DSPE: An Energy-Efficient Edge Processor for DeepSeek Inference with MerkleTree-based Incremental Pruning, Multi-Stage Boothing Lookup and Dynamic Adaptive Posit Processing
This work addresses the deployment of large language models on energy-constrained edge devices by proposing a specialized processor architecture.
DSPE is an edge processor for DeepSeek inference that achieves 109.4 TFLOPS/W energy efficiency through three novel techniques: MerkleTree-based incremental pruning, multi-stage boothin lookup, and dynamic adaptive posit processing.

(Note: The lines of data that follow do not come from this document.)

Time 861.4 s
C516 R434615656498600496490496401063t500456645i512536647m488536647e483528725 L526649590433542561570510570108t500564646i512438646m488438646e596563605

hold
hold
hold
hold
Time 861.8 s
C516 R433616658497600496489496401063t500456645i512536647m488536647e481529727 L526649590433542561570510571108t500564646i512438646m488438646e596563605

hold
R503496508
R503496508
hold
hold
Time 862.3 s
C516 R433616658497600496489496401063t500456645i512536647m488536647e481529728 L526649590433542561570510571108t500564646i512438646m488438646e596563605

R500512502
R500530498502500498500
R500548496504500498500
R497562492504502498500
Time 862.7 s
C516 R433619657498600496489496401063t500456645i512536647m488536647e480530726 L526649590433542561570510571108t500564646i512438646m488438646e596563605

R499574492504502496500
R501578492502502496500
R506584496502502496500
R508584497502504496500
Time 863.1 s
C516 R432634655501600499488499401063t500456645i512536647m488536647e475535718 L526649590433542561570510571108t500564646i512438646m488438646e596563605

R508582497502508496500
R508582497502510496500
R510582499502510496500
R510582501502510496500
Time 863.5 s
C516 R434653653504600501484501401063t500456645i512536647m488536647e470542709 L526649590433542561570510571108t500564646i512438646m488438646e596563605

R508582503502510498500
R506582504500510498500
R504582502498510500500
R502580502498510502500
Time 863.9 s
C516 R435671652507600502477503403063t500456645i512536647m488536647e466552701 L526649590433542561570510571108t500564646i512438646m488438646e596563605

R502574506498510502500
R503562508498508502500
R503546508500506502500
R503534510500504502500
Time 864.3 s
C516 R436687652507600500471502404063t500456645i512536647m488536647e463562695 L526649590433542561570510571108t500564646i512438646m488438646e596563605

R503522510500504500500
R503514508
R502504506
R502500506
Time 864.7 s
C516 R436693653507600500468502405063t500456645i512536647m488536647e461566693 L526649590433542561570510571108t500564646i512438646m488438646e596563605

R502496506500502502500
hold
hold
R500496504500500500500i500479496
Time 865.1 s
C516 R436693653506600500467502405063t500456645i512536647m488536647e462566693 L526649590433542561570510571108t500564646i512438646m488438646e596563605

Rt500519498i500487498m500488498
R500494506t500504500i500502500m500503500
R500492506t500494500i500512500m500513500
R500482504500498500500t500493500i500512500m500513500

In recent years, DeepSeek has achieved strong inference performance but remains hard to deploy on energy-constrained edge devices. This paper presents the DeepSeek Processing Element (DSPE), an edge-oriented architecture that alleviates the model's heavy computational and energy demands. DSPE introduces three techniques: the MerkleTree-based Incremental Pruning Scheme (MIPS) for secure redundant-vector reduction, the Multi-Stage Boothing Lookup Method (MBLM) for bit-flip-aware approximate multiplication, and the Dynamic Adaptive Posit Processing Mechanism (DAPPM), which introduces a new DA-Posit format and its corresponding hardware multiplication architecture. Implemented in TSMC 28nm CMOS, DSPE achieves 109.4 TFLOPS/W energy efficiency compared with state-of-the-art designs and offers a scalable foundation for edge deployment.